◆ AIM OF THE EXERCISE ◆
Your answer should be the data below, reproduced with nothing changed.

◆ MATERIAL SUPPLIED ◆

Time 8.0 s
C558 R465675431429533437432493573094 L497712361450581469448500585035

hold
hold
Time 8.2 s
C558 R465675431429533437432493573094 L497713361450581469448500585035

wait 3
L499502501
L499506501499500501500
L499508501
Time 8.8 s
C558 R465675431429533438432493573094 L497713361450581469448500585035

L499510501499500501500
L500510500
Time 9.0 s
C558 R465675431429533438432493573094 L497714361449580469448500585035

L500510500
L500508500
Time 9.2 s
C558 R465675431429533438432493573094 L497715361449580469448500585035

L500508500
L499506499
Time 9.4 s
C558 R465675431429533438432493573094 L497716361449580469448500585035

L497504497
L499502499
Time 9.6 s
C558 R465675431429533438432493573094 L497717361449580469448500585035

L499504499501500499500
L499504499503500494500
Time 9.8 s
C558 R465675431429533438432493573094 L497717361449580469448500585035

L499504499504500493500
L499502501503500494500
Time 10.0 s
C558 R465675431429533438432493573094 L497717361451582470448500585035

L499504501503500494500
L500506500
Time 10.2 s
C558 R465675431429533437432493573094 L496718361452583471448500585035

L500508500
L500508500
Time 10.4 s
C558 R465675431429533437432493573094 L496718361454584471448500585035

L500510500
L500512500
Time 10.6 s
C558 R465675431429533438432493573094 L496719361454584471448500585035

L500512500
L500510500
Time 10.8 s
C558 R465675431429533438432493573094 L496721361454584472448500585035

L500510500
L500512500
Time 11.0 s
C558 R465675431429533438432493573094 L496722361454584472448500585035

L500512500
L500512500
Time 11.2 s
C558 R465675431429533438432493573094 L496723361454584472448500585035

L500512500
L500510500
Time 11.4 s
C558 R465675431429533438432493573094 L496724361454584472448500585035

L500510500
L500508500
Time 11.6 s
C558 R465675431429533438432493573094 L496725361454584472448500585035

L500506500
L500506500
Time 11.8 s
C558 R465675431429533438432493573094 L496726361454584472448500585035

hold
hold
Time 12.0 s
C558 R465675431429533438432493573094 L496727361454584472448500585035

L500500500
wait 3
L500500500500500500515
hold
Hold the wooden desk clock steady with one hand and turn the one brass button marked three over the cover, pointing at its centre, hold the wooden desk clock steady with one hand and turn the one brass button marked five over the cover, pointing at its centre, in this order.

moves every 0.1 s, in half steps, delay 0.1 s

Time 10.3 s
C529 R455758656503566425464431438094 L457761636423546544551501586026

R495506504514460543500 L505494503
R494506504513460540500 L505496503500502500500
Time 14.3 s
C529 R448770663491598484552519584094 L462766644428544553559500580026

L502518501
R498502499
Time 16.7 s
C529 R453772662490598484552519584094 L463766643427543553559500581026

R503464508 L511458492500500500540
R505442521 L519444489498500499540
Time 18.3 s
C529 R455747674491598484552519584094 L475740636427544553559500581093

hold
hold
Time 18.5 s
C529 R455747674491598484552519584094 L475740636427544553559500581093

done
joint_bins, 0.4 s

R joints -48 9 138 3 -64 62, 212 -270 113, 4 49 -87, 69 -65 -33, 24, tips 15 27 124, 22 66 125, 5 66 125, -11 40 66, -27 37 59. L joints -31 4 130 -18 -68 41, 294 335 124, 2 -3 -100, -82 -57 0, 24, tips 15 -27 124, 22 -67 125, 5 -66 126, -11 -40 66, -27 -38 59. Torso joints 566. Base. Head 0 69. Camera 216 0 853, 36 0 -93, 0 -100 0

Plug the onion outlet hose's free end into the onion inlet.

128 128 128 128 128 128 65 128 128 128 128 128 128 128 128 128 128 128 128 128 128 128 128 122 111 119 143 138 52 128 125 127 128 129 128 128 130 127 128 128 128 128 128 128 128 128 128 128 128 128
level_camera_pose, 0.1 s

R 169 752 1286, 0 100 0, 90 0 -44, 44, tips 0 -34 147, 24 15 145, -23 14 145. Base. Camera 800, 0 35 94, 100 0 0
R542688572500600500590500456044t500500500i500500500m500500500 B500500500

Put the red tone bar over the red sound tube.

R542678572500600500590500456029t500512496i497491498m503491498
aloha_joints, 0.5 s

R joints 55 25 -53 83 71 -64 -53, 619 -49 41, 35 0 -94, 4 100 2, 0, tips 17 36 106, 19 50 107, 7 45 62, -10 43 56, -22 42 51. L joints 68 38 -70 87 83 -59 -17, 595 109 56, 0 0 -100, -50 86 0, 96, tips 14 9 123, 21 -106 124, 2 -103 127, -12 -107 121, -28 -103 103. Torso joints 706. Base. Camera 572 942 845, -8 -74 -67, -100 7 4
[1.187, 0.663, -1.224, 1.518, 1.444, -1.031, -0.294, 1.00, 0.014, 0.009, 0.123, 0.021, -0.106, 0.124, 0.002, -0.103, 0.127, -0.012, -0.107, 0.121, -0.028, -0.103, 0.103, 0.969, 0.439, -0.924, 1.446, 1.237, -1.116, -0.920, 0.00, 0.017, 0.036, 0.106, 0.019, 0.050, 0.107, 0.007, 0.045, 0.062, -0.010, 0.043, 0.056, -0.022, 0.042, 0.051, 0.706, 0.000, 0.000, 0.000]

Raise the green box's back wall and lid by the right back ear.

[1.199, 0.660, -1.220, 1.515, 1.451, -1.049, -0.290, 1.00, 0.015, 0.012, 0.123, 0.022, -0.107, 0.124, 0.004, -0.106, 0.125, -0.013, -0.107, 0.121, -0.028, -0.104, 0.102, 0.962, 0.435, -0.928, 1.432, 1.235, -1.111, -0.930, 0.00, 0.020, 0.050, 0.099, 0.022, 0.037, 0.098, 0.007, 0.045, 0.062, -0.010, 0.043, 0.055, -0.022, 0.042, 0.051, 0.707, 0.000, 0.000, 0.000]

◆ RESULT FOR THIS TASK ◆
Time 8.0 s
C558 R465675431429533437432493573094 L497712361450581469448500585035

hold
hold
Time 8.2 s
C558 R465675431429533437432493573094 L497713361450581469448500585035

wait 3
L499502501
L499506501499500501500
L499508501
Time 8.8 s
C558 R465675431429533438432493573094 L497713361450581469448500585035

L499510501499500501500
L500510500
Time 9.0 s
C558 R465675431429533438432493573094 L497714361449580469448500585035

L500510500
L500508500
Time 9.2 s
C558 R465675431429533438432493573094 L497715361449580469448500585035

L500508500
L499506499
Time 9.4 s
C558 R465675431429533438432493573094 L497716361449580469448500585035

L497504497
L499502499
Time 9.6 s
C558 R465675431429533438432493573094 L497717361449580469448500585035

L499504499501500499500
L499504499503500494500
Time 9.8 s
C558 R465675431429533438432493573094 L497717361449580469448500585035

L499504499504500493500
L499502501503500494500
Time 10.0 s
C558 R465675431429533438432493573094 L497717361451582470448500585035

L499504501503500494500
L500506500
Time 10.2 s
C558 R465675431429533437432493573094 L496718361452583471448500585035

L500508500
L500508500
Time 10.4 s
C558 R465675431429533437432493573094 L496718361454584471448500585035

L500510500
L500512500
Time 10.6 s
C558 R465675431429533438432493573094 L496719361454584471448500585035

L500512500
L500510500
Time 10.8 s
C558 R465675431429533438432493573094 L496721361454584472448500585035

L500510500
L500512500
Time 11.0 s
C558 R465675431429533438432493573094 L496722361454584472448500585035

L500512500
L500512500
Time 11.2 s
C558 R465675431429533438432493573094 L496723361454584472448500585035

L500512500
L500510500
Time 11.4 s
C558 R465675431429533438432493573094 L496724361454584472448500585035

L500510500
L500508500
Time 11.6 s
C558 R465675431429533438432493573094 L496725361454584472448500585035

L500506500
L500506500
Time 11.8 s
C558 R465675431429533438432493573094 L496726361454584472448500585035

hold
hold
Time 12.0 s
C558 R465675431429533438432493573094 L496727361454584472448500585035

L500500500
wait 3
L500500500500500500515
hold
Hold the wooden desk clock steady with one hand and turn the one brass button marked three over the cover, pointing at its centre, hold the wooden desk clock steady with one hand and turn the one brass button marked five over the cover, pointing at its centre, in this order.

moves every 0.1 s, in half steps, delay 0.1 s

Time 10.3 s
C529 R455758656503566425464431438094 L457761636423546544551501586026

R495506504514460543500 L505494503
R494506504513460540500 L505496503500502500500
Time 14.3 s
C529 R448770663491598484552519584094 L462766644428544553559500580026

L502518501
R498502499
Time 16.7 s
C529 R453772662490598484552519584094 L463766643427543553559500581026

R503464508 L511458492500500500540
R505442521 L519444489498500499540
Time 18.3 s
C529 R455747674491598484552519584094 L475740636427544553559500581093

hold
hold
Time 18.5 s
C529 R455747674491598484552519584094 L475740636427544553559500581093

done
joint_bins, 0.4 s

R joints -48 9 138 3 -64 62, 212 -270 113, 4 49 -87, 69 -65 -33, 24, tips 15 27 124, 22 66 125, 5 66 125, -11 40 66, -27 37 59. L joints -31 4 130 -18 -68 41, 294 335 124, 2 -3 -100, -82 -57 0, 24, tips 15 -27 124, 22 -67 125, 5 -66 126, -11 -40 66, -27 -38 59. Torso joints 566. Base. Head 0 69. Camera 216 0 853, 36 0 -93, 0 -100 0

Plug the onion outlet hose's free end into the onion inlet.

128 128 128 128 128 128 65 128 128 128 128 128 128 128 128 128 128 128 128 128 128 128 128 122 111 119 143 138 52 128 125 127 128 129 128 128 130 127 128 128 128 128 128 128 128 128 128 128 128 128
level_camera_pose, 0.1 s

R 169 752 1286, 0 100 0, 90 0 -44, 44, tips 0 -34 147, 24 15 145, -23 14 145. Base. Camera 800, 0 35 94, 100 0 0
R542688572500600500590500456044t500500500i500500500m500500500 B500500500

Put the red tone bar over the red sound tube.

R542678572500600500590500456029t500512496i497491498m503491498
aloha_joints, 0.5 s

R joints 55 25 -53 83 71 -64 -53, 619 -49 41, 35 0 -94, 4 100 2, 0, tips 17 36 106, 19 50 107, 7 45 62, -10 43 56, -22 42 51. L joints 68 38 -70 87 83 -59 -17, 595 109 56, 0 0 -100, -50 86 0, 96, tips 14 9 123, 21 -106 124, 2 -103 127, -12 -107 121, -28 -103 103. Torso joints 706. Base. Camera 572 942 845, -8 -74 -67, -100 7 4
[1.187, 0.663, -1.224, 1.518, 1.444, -1.031, -0.294, 1.00, 0.014, 0.009, 0.123, 0.021, -0.106, 0.124, 0.002, -0.103, 0.127, -0.012, -0.107, 0.121, -0.028, -0.103, 0.103, 0.969, 0.439, -0.924, 1.446, 1.237, -1.116, -0.920, 0.00, 0.017, 0.036, 0.106, 0.019, 0.050, 0.107, 0.007, 0.045, 0.062, -0.010, 0.043, 0.056, -0.022, 0.042, 0.051, 0.706, 0.000, 0.000, 0.000]

Raise the green box's back wall and lid by the right back ear.

[1.199, 0.660, -1.220, 1.515, 1.451, -1.049, -0.290, 1.00, 0.015, 0.012, 0.123, 0.022, -0.107, 0.124, 0.004, -0.106, 0.125, -0.013, -0.107, 0.121, -0.028, -0.104, 0.102, 0.962, 0.435, -0.928, 1.432, 1.235, -1.111, -0.930, 0.00, 0.020, 0.050, 0.099, 0.022, 0.037, 0.098, 0.007, 0.045, 0.062, -0.010, 0.043, 0.055, -0.022, 0.042, 0.051, 0.707, 0.000, 0.000, 0.000]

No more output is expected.